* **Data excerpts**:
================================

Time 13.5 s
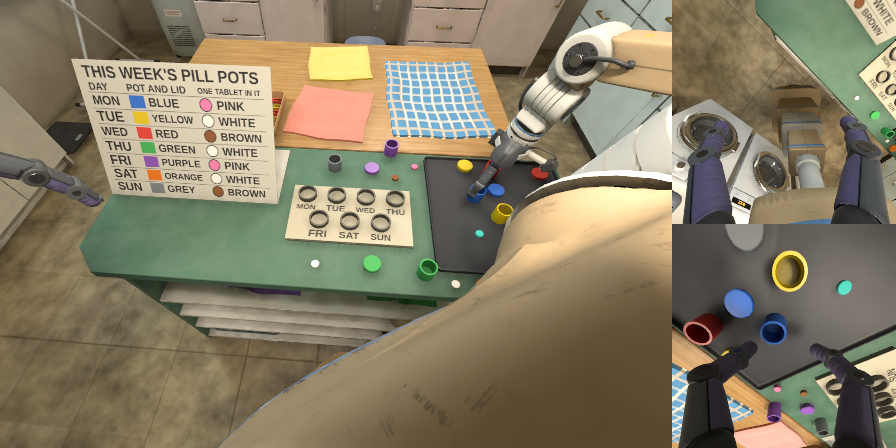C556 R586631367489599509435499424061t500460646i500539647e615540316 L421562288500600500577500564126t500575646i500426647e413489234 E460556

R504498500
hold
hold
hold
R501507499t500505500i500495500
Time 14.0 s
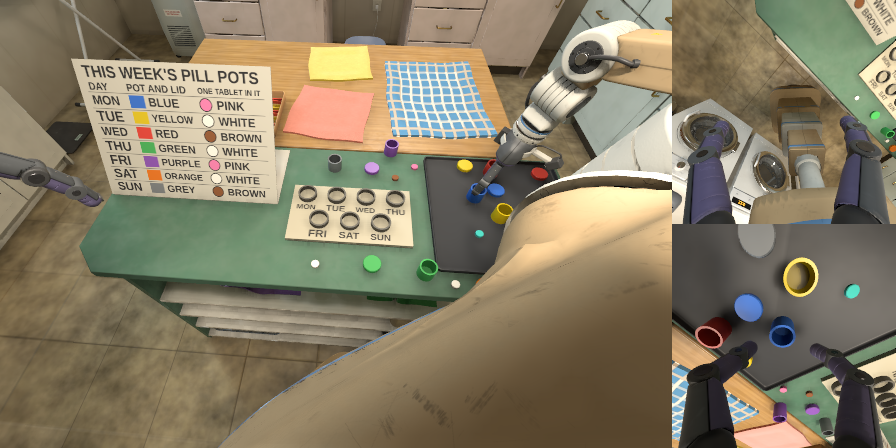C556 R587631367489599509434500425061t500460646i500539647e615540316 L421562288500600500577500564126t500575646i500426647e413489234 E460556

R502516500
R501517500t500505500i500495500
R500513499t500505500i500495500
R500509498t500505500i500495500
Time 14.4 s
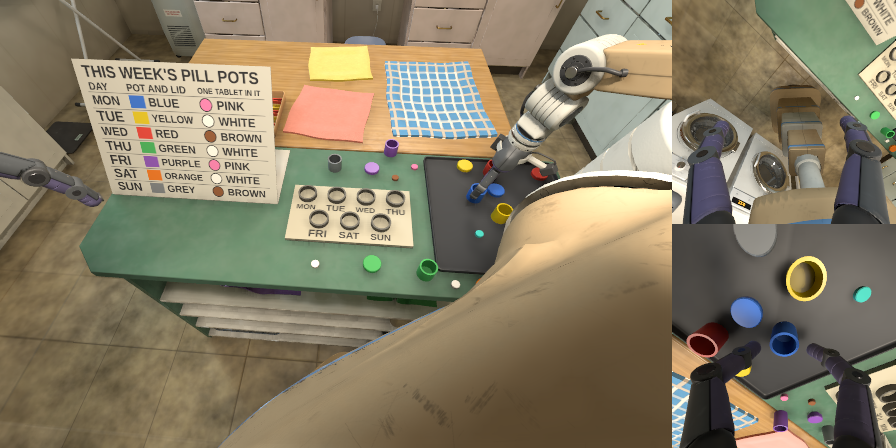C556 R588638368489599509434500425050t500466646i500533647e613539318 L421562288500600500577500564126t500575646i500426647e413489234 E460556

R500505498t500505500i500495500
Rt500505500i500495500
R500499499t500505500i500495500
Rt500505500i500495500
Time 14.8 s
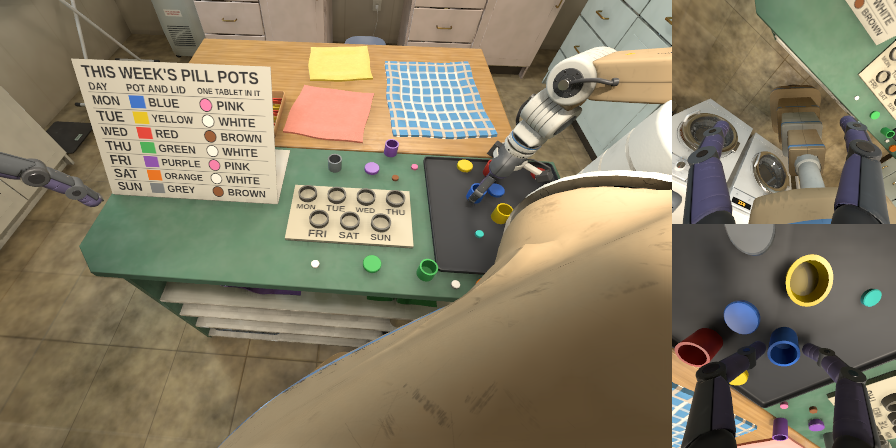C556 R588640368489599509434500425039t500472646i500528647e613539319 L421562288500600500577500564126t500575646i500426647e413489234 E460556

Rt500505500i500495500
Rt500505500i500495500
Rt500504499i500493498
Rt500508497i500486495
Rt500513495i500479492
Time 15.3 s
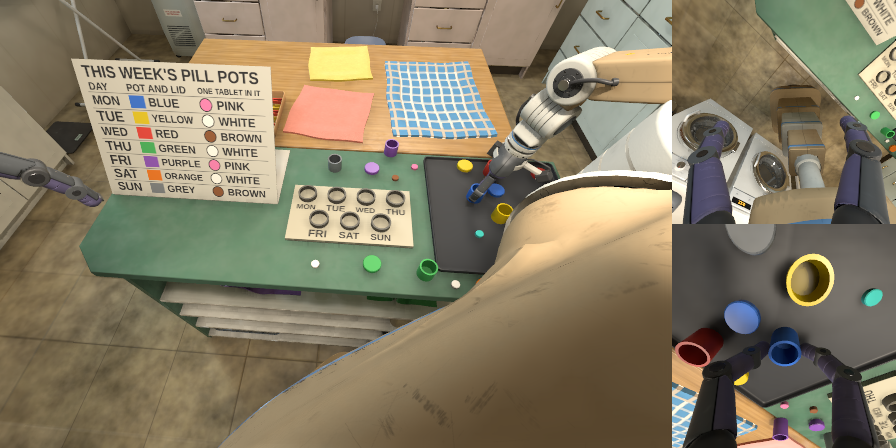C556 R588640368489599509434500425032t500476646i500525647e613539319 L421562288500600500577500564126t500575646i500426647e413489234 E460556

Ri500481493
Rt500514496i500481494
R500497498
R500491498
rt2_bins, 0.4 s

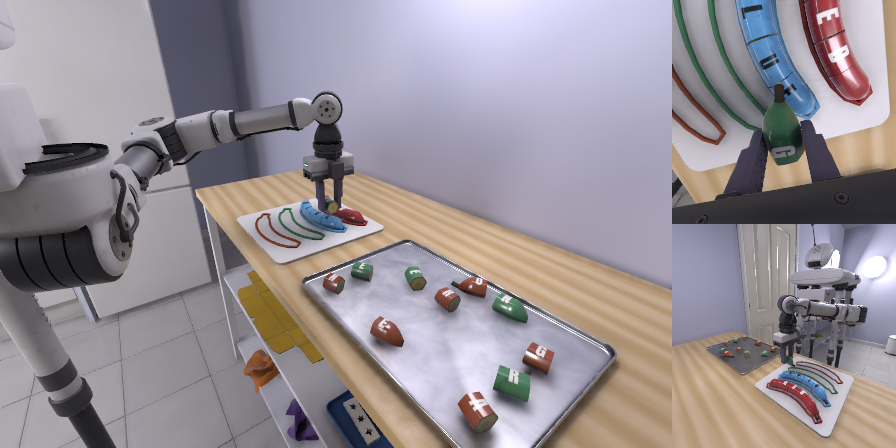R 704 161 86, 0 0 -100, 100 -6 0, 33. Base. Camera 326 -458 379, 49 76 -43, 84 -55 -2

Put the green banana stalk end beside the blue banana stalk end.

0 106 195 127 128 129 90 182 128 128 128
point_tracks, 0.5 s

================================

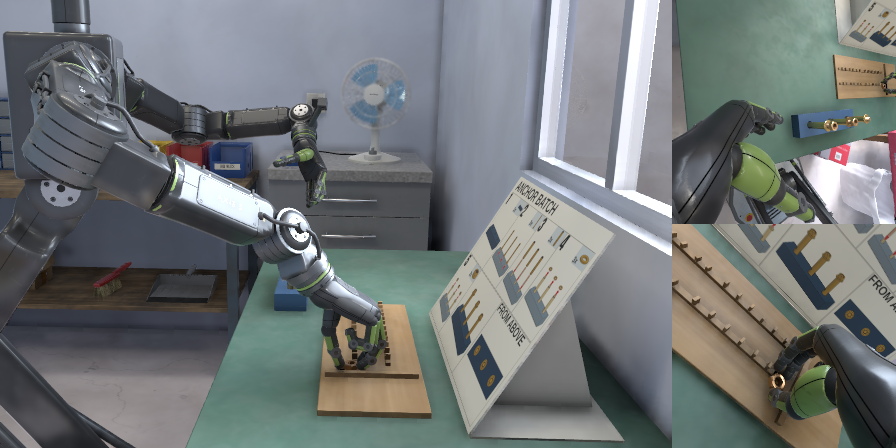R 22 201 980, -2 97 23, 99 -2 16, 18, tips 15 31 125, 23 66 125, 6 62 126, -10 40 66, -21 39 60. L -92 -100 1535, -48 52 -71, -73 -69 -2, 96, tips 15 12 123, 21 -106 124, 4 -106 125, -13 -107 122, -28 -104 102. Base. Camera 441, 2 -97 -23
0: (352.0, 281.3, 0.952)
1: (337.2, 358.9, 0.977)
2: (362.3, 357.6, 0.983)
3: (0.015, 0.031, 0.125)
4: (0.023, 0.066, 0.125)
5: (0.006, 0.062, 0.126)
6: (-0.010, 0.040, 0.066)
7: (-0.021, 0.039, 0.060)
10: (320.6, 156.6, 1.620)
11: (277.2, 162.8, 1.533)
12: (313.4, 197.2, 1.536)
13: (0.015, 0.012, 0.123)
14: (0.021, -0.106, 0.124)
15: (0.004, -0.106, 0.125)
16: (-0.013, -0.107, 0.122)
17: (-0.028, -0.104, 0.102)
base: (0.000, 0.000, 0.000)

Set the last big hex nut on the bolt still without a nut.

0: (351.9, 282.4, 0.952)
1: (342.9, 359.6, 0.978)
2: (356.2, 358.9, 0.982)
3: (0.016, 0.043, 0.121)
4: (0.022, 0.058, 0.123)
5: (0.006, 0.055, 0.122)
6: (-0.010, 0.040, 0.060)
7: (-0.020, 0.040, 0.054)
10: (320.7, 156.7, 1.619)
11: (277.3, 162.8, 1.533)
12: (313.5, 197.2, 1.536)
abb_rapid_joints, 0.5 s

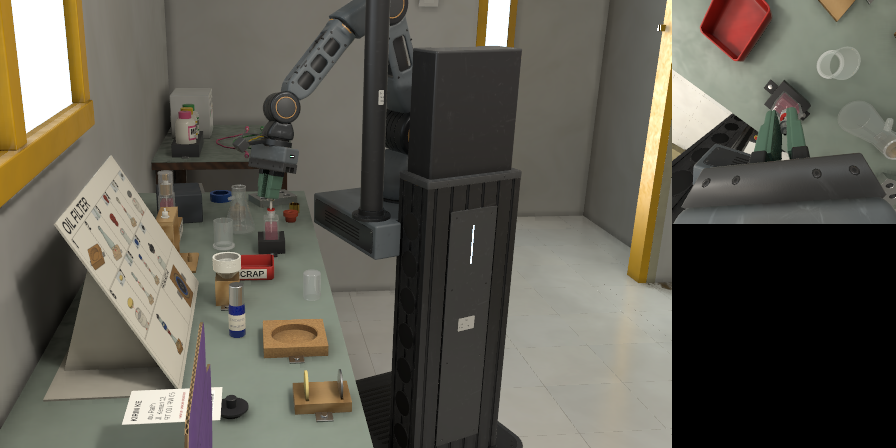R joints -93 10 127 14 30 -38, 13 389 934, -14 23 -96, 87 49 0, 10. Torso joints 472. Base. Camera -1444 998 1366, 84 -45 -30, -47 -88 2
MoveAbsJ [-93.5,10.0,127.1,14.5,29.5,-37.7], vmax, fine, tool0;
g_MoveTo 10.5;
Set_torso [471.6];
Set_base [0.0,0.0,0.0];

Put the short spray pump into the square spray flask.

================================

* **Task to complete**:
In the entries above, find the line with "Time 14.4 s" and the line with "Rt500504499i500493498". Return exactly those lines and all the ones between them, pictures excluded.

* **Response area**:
Time 14.4 s
C556 R588638368489599509434500425050t500466646i500533647e613539318 L421562288500600500577500564126t500575646i500426647e413489234 E460556

R500505498t500505500i500495500
Rt500505500i500495500
R500499499t500505500i500495500
Rt500505500i500495500
Time 14.8 s
C556 R588640368489599509434500425039t500472646i500528647e613539319 L421562288500600500577500564126t500575646i500426647e413489234 E460556

Rt500505500i500495500
Rt500505500i500495500
Rt500504499i500493498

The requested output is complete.